Re: How do I validate customArguments?

2014-09-10 Thread Matthew Saltz
No worries. Just by the way, I realized after I sent that that using the
"public static int numPreprocessingSteps" to store the value in the
MasterCompute class doesn't work; you need to register a permanent
aggregator to hold on to it, if you need to.

Best,
Matthew

On Wed, Sep 10, 2014 at 3:15 PM, Matthew Cornell 
wrote:

> Sorry for the long delay, Matthew. That's really helpful. Right now I'm
> stuck on apparently running out of memory on our little cluster, but the
> log messages are confusing. I'm putting together a question, but in the
> meantime I'll try one of the simpler examples such as degree count to see
> if /anything/ will run against my graph, which is very small (100K and
> edges nodes). -- matt
>
> On Thu, Aug 28, 2014 at 2:26 PM, Matthew Saltz  wrote:
>
>> Matt,
>>
>> I'm not sure if you've resolved this problem already or not, but if you
>> haven't: The initialize() method isn't limited to registering aggregators,
>> and in fact, in my project I use it to do exactly what you're describing to
>> check and load custom configuration parameters.

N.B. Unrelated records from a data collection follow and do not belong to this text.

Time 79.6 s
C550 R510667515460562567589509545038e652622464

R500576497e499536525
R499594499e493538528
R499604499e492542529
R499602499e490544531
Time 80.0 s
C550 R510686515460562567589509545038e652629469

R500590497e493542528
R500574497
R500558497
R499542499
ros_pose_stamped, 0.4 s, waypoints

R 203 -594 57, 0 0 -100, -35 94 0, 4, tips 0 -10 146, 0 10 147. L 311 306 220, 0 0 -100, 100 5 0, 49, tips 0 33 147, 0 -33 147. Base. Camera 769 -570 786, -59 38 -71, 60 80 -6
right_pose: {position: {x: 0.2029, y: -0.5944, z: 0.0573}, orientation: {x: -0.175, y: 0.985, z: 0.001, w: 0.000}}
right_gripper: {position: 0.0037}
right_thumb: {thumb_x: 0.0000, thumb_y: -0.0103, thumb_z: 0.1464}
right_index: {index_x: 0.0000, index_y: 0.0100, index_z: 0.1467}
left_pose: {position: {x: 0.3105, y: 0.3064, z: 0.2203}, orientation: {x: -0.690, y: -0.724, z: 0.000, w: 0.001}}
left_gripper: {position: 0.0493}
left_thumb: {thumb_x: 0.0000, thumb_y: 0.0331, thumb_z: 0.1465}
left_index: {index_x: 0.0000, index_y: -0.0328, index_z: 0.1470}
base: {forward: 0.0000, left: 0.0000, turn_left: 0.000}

Inside the initialize()
>> method, I do this:
>>
>> *String numPreprocessingStepsConf =
>> getConf().get(NUMBER_OF_PREPROCESSING_STEPS_CONF_OPT);*
>> *numPreprocessingSteps = (numPreprocessingStepsConf != null) ?*
>> *Integer.parseInt(numPreprocessingStepsConf.trim()) :*
>> *DEFAULT_NUMBER_OF_PREPROCESSING_STEPS;*
>> *System.out.println("Number of preprocessing steps: " +
>> numPreprocessingSteps);*
>>
>> where at the class level I declare:
>>
>>   public static final String NUMBER_OF_PREPROCESSING_STEPS_CONF_OPT =
>> "wcc.numPreprocessingSteps";
>>   public static final int DEFAULT_NUMBER_OF_PREPROCESSING_STEPS = 1;
>>   public static int numPreprocessingSteps;
>>
>> To set the property, I use the option "-ca
>> wcc.numPreprocessingSteps=". If you need to check
>> that it's properly formatted and not store them, this is a fine place to do
>> it as well, given that it's run before the input superstep (see the giraph
>> code in BspServiceMaster, line 1617 in the stable 1.1.0 release). What
>> happens is that on the master, the MasterThread calls coordinateSuperstep()
>> on a BspServiceMaster object, which checks if it's the input superstep, and
>> if so, calls initialize() on the MasterCompute object (created in the
>> becomeMaster() method of BspServiceMaster).
>>
>> Hope this helps,
>> Matthew
>>
>>
>>
>> On Tue, Aug 26, 2014 at 4:36 PM, Matthew Cornell > > wrote:
>>
>>> Hi again. My application needs to pass in a String argument to the
>>> computation which each Vertex needs access to. (The argument is a list of
>>> the form "[item1, item2, ...]".) I found --customArguments (which I set in
>>> my tests via conf.set(, )) but I need to check that it's
>>> properly formatted. Where do I do that? The only thing I thought of is to
>>> specify a DefaultMasterCompute subclass whose initialize() does the check,
>>> but all the initialize() examples do is register aggregators; none of them
>>> check args or do anything else. Thanks in advance! -- matt
>>>
>>> --
>>> Matthew Cornell | m...@matthewcornell.org | 413-626-3621 | 34 Dickinson
>>> Street, Amherst MA 01002 | matthewcornell.org
>>>
>>
>>
>
>
> --
> Matthew Cornell | m...@matthewcornell.org | 413-626-3621 | 34 Dickinson
> Street, Amherst MA 01002 | matthewcornell.org
>


Re: Which is better: sending many small messages or fewer large ones?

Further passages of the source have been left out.